O MARAVILHAMENTO CONFUSO


            Vladimir  Jankélévitch, o filósofo francês que viveu entre 1903-1985, cunhou esse vocábulo na Filosofia e aqui nos servirá como uma categoria de análise. Ele nos mostra que o encantamento ou o espanto com algo surpreendente pode ser mais ilusório do que concreto, ou mais metafísico do que real.

            O maravilhamento surge pela revelação de algo que se esconde por trás das sombras e causa uma importante satisfação e também uma euforia, que têm motivos, mas, não tendo base real para se sustentar, afunda como a baleia que se mostra por alguns segundos sobre as águas, mas logo em seguida desaparece. Sabe-se que ela continua lá, mas não se pode saber os dados mais superficiais como as medidas, o peso, a idade etc., e, em pouco tempo, o maravilhamento se dissolve, restando apenas uma lembrança, talvez uma fotografia e uma duradoura saudade. .

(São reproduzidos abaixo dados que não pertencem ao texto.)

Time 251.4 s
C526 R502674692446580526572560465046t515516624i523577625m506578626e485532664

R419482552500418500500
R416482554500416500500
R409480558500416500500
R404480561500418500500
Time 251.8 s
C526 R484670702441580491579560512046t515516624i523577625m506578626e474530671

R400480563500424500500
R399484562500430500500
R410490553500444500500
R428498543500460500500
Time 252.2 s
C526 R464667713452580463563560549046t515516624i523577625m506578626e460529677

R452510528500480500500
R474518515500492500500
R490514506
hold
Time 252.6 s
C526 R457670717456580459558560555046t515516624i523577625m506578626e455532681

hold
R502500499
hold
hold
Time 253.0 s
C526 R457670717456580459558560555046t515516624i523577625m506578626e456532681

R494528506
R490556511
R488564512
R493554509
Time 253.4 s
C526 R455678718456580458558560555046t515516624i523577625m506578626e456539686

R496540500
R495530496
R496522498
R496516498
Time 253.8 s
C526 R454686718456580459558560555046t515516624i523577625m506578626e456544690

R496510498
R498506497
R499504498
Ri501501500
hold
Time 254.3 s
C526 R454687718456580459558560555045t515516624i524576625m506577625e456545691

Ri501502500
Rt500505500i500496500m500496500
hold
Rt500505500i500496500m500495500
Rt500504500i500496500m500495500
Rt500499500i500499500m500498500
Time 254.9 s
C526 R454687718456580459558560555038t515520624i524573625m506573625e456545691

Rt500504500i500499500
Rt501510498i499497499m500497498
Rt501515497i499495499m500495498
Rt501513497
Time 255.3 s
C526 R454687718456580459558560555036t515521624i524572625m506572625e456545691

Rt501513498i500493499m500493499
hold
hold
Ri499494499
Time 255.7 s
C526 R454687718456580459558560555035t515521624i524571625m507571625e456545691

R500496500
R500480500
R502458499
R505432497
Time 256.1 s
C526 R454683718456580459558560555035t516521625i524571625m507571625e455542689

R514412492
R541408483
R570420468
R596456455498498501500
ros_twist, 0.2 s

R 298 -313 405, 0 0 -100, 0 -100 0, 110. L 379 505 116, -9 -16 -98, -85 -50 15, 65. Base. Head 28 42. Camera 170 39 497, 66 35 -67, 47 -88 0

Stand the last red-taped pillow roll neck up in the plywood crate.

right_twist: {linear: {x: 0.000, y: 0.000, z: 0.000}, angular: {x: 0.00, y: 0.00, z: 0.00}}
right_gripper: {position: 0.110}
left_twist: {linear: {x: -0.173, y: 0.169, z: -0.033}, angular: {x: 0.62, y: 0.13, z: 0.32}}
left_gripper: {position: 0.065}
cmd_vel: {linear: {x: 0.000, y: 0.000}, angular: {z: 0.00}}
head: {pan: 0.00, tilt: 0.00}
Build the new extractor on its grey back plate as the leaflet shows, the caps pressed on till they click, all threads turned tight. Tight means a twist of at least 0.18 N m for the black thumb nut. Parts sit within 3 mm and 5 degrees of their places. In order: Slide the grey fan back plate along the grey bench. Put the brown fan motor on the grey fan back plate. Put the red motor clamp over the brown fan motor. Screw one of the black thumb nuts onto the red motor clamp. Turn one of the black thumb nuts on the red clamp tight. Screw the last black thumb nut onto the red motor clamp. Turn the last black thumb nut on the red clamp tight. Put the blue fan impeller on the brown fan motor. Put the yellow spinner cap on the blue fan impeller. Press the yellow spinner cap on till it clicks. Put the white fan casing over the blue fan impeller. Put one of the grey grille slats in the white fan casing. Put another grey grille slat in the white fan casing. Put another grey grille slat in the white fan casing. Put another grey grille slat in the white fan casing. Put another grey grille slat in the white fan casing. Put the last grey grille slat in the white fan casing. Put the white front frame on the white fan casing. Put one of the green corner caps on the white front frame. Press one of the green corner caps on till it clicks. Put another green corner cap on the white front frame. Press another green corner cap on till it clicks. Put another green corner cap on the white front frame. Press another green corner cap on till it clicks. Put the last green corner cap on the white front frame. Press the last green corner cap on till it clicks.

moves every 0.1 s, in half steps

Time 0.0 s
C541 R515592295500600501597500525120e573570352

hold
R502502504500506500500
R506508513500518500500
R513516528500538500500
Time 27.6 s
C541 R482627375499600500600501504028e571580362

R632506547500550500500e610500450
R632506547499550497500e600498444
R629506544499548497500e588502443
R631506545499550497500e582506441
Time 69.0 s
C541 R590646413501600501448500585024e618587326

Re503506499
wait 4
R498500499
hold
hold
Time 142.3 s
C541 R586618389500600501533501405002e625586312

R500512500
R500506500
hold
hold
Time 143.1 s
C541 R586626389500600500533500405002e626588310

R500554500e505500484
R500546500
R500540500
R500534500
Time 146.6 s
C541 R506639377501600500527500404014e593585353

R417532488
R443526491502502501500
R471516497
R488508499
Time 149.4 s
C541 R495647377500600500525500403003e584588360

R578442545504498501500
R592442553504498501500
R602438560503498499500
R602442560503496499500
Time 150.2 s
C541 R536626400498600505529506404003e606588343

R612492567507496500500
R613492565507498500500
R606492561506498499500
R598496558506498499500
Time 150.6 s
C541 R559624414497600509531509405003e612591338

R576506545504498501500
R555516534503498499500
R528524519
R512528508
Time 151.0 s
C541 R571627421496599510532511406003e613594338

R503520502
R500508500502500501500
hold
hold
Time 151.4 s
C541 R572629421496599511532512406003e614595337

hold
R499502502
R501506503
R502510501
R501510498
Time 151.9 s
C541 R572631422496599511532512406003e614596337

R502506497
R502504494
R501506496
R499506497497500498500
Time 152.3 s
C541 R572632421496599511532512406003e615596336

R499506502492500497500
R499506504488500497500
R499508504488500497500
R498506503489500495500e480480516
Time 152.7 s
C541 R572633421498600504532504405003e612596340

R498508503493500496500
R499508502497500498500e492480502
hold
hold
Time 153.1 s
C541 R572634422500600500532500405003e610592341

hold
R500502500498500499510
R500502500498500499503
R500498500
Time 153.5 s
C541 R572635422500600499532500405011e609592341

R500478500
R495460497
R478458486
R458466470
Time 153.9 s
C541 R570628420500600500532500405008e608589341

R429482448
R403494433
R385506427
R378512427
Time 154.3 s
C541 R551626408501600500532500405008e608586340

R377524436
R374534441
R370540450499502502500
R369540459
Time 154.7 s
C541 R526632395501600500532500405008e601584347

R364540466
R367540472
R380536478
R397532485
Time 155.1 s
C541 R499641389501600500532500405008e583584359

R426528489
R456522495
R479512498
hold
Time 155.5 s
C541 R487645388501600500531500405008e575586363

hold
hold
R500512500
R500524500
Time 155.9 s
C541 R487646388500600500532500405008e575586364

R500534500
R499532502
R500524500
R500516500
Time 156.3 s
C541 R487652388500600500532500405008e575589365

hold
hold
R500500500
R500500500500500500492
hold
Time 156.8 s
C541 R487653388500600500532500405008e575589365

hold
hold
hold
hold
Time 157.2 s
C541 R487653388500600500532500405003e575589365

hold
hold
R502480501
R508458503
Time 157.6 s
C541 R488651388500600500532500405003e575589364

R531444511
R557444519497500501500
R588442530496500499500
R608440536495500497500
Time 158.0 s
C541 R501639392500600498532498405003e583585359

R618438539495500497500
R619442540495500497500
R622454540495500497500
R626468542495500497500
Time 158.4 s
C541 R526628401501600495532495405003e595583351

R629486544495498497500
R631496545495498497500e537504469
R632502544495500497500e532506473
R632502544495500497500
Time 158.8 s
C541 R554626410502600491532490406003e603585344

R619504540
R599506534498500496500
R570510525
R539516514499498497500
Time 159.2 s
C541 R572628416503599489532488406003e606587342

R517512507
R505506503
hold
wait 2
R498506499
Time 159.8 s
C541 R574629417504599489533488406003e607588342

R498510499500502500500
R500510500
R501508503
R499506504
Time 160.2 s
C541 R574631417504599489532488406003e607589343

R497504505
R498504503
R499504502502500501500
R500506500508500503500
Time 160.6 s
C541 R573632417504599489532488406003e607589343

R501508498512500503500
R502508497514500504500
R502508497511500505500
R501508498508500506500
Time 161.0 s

            Esse maravilhamento vimos revelar-se nos últimos dias nas eleições para presidente da República dos Estados Unidos da América. Uma boa parcela da humanidade está maravilhada com a derrota do “homem mais poderoso do mundo”, sem considerar que um pouco mais da metade dos eleitores daquele país escolheu outro homem, também poderoso para ocupar o lugar.

            Isto quer dizer que não valeu à pena? “Tudo vale à pena, quando a alma não é pequena”, nos disse Fernando Pessoa e, nesse caso é um valor para as almas pequenas. Vale pelo maravilhamento. Há épocas que precisamos um pouco de fantasia para não enlouquecer. Mas os negros e os imigrantes latinos que residem nos Estados Unidos, perceberão em curto prazo que eles estarão fora do governo e que a polícia branca continuará sendo branca e que o racismo que contribuiu para a derrota do presidente atual, continuará arraigado nas consciências pervertidas e intolerantes.

            Por outro lado, as populações periféricas do mundo, que também nos maravilhamos com “a pequenez da alma” sequestrada pela tática eleitoral, sentiremos que o maravilhamento confuso e momentâneo não converterá a brutalidade dos setores da extrema direita e seus adeptos em posições de bom senso. A razão para compreendermos essa posição é muito simples: o capitalismo em sua fase destrutiva precisa de sujeitos destrutivos para que o capital possa se reproduzir.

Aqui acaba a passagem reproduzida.